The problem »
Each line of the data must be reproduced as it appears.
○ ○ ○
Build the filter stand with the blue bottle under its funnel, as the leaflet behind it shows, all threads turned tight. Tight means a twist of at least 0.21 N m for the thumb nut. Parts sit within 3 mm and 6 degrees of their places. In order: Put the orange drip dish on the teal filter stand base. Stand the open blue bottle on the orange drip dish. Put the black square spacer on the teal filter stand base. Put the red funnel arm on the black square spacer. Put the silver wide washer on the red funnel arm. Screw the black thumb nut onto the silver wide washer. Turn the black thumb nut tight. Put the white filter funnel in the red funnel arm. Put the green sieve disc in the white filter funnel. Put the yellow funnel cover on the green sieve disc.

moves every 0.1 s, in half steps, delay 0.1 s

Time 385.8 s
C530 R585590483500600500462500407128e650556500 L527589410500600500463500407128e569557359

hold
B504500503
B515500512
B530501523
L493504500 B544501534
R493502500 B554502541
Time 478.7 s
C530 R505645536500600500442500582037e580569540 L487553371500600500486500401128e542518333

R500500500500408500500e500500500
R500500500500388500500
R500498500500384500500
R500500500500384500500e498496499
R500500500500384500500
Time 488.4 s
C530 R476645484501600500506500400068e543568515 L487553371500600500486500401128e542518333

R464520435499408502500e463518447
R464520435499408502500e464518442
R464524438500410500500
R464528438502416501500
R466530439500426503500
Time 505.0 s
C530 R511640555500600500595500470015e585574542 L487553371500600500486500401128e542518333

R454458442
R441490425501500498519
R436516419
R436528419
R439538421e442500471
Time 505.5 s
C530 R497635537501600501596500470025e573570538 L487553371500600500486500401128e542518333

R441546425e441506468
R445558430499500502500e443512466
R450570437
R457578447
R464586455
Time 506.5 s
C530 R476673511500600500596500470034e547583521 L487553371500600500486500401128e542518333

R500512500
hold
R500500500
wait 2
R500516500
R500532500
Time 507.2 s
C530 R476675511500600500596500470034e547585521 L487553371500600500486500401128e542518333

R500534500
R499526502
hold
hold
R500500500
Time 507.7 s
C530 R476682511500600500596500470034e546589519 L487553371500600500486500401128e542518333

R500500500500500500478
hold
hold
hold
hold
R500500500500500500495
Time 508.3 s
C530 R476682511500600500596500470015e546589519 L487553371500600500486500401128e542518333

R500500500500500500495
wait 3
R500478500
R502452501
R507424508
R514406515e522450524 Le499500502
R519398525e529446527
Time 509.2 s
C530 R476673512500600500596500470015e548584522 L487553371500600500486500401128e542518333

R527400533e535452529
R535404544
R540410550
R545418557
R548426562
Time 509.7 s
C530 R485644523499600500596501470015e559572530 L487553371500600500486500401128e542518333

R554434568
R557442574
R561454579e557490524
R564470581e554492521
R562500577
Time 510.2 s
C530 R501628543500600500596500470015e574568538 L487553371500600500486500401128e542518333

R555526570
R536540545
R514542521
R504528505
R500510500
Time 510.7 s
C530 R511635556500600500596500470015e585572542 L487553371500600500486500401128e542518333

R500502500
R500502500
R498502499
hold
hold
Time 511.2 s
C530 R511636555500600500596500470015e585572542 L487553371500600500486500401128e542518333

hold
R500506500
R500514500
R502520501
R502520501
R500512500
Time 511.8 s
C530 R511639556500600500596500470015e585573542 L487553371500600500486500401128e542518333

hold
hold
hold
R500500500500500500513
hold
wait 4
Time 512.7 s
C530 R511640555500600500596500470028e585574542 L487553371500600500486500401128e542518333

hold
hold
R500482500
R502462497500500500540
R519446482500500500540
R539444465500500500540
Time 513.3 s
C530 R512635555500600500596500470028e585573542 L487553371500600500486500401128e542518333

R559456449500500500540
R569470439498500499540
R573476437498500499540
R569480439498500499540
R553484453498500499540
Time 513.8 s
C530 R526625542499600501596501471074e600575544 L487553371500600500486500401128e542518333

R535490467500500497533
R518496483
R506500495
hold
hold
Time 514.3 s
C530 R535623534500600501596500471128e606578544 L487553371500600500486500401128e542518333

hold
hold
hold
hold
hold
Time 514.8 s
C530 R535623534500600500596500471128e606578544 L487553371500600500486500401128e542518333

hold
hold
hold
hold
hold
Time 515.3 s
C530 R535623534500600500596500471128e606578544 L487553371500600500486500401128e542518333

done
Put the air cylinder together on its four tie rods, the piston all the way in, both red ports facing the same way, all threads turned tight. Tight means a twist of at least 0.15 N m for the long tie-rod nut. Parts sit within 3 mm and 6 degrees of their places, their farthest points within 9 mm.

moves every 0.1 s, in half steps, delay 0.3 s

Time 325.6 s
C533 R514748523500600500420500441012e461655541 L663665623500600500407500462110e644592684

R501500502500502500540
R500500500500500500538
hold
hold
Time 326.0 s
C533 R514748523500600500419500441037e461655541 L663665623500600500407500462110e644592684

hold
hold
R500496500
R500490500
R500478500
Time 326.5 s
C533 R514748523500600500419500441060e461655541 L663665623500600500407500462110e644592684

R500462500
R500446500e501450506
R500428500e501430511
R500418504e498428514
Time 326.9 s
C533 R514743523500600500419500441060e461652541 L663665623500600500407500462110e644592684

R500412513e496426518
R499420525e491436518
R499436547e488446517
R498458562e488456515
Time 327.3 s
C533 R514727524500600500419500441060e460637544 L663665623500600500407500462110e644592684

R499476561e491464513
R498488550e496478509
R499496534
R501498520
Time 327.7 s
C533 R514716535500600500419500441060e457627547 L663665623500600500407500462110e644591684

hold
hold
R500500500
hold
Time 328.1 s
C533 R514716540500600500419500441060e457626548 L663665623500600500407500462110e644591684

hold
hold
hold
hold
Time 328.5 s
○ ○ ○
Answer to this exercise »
Build the filter stand with the blue bottle under its funnel, as the leaflet behind it shows, all threads turned tight. Tight means a twist of at least 0.21 N m for the thumb nut. Parts sit within 3 mm and 6 degrees of their places. In order: Put the orange drip dish on the teal filter stand base. Stand the open blue bottle on the orange drip dish. Put the black square spacer on the teal filter stand base. Put the red funnel arm on the black square spacer. Put the silver wide washer on the red funnel arm. Screw the black thumb nut onto the silver wide washer. Turn the black thumb nut tight. Put the white filter funnel in the red funnel arm. Put the green sieve disc in the white filter funnel. Put the yellow funnel cover on the green sieve disc.

moves every 0.1 s, in half steps, delay 0.1 s

Time 385.8 s
C530 R585590483500600500462500407128e650556500 L527589410500600500463500407128e569557359

hold
B504500503
B515500512
B530501523
L493504500 B544501534
R493502500 B554502541
Time 478.7 s
C530 R505645536500600500442500582037e580569540 L487553371500600500486500401128e542518333

R500500500500408500500e500500500
R500500500500388500500
R500498500500384500500
R500500500500384500500e498496499
R500500500500384500500
Time 488.4 s
C530 R476645484501600500506500400068e543568515 L487553371500600500486500401128e542518333

R464520435499408502500e463518447
R464520435499408502500e464518442
R464524438500410500500
R464528438502416501500
R466530439500426503500
Time 505.0 s
C530 R511640555500600500595500470015e585574542 L487553371500600500486500401128e542518333

R454458442
R441490425501500498519
R436516419
R436528419
R439538421e442500471
Time 505.5 s
C530 R497635537501600501596500470025e573570538 L487553371500600500486500401128e542518333

R441546425e441506468
R445558430499500502500e443512466
R450570437
R457578447
R464586455
Time 506.5 s
C530 R476673511500600500596500470034e547583521 L487553371500600500486500401128e542518333

R500512500
hold
R500500500
wait 2
R500516500
R500532500
Time 507.2 s
C530 R476675511500600500596500470034e547585521 L487553371500600500486500401128e542518333

R500534500
R499526502
hold
hold
R500500500
Time 507.7 s
C530 R476682511500600500596500470034e546589519 L487553371500600500486500401128e542518333

R500500500500500500478
hold
hold
hold
hold
R500500500500500500495
Time 508.3 s
C530 R476682511500600500596500470015e546589519 L487553371500600500486500401128e542518333

R500500500500500500495
wait 3
R500478500
R502452501
R507424508
R514406515e522450524 Le499500502
R519398525e529446527
Time 509.2 s
C530 R476673512500600500596500470015e548584522 L487553371500600500486500401128e542518333

R527400533e535452529
R535404544
R540410550
R545418557
R548426562
Time 509.7 s
C530 R485644523499600500596501470015e559572530 L487553371500600500486500401128e542518333

R554434568
R557442574
R561454579e557490524
R564470581e554492521
R562500577
Time 510.2 s
C530 R501628543500600500596500470015e574568538 L487553371500600500486500401128e542518333

R555526570
R536540545
R514542521
R504528505
R500510500
Time 510.7 s
C530 R511635556500600500596500470015e585572542 L487553371500600500486500401128e542518333

R500502500
R500502500
R498502499
hold
hold
Time 511.2 s
C530 R511636555500600500596500470015e585572542 L487553371500600500486500401128e542518333

hold
R500506500
R500514500
R502520501
R502520501
R500512500
Time 511.8 s
C530 R511639556500600500596500470015e585573542 L487553371500600500486500401128e542518333

hold
hold
hold
R500500500500500500513
hold
wait 4
Time 512.7 s
C530 R511640555500600500596500470028e585574542 L487553371500600500486500401128e542518333

hold
hold
R500482500
R502462497500500500540
R519446482500500500540
R539444465500500500540
Time 513.3 s
C530 R512635555500600500596500470028e585573542 L487553371500600500486500401128e542518333

R559456449500500500540
R569470439498500499540
R573476437498500499540
R569480439498500499540
R553484453498500499540
Time 513.8 s
C530 R526625542499600501596501471074e600575544 L487553371500600500486500401128e542518333

R535490467500500497533
R518496483
R506500495
hold
hold
Time 514.3 s
C530 R535623534500600501596500471128e606578544 L487553371500600500486500401128e542518333

hold
hold
hold
hold
hold
Time 514.8 s
C530 R535623534500600500596500471128e606578544 L487553371500600500486500401128e542518333

hold
hold
hold
hold
hold
Time 515.3 s
C530 R535623534500600500596500471128e606578544 L487553371500600500486500401128e542518333

done
Put the air cylinder together on its four tie rods, the piston all the way in, both red ports facing the same way, all threads turned tight. Tight means a twist of at least 0.15 N m for the long tie-rod nut. Parts sit within 3 mm and 6 degrees of their places, their farthest points within 9 mm.

moves every 0.1 s, in half steps, delay 0.3 s

Time 325.6 s
C533 R514748523500600500420500441012e461655541 L663665623500600500407500462110e644592684

R501500502500502500540
R500500500500500500538
hold
hold
Time 326.0 s
C533 R514748523500600500419500441037e461655541 L663665623500600500407500462110e644592684

hold
hold
R500496500
R500490500
R500478500
Time 326.5 s
C533 R514748523500600500419500441060e461655541 L663665623500600500407500462110e644592684

R500462500
R500446500e501450506
R500428500e501430511
R500418504e498428514
Time 326.9 s
C533 R514743523500600500419500441060e461652541 L663665623500600500407500462110e644592684

R500412513e496426518
R499420525e491436518
R499436547e488446517
R498458562e488456515
Time 327.3 s
C533 R514727524500600500419500441060e460637544 L663665623500600500407500462110e644592684

R499476561e491464513
R498488550e496478509
R499496534
R501498520
Time 327.7 s
C533 R514716535500600500419500441060e457627547 L663665623500600500407500462110e644591684

hold
hold
R500500500
hold
Time 328.1 s
C533 R514716540500600500419500441060e457626548 L663665623500600500407500462110e644591684

hold
hold
hold
hold
Time 328.5 s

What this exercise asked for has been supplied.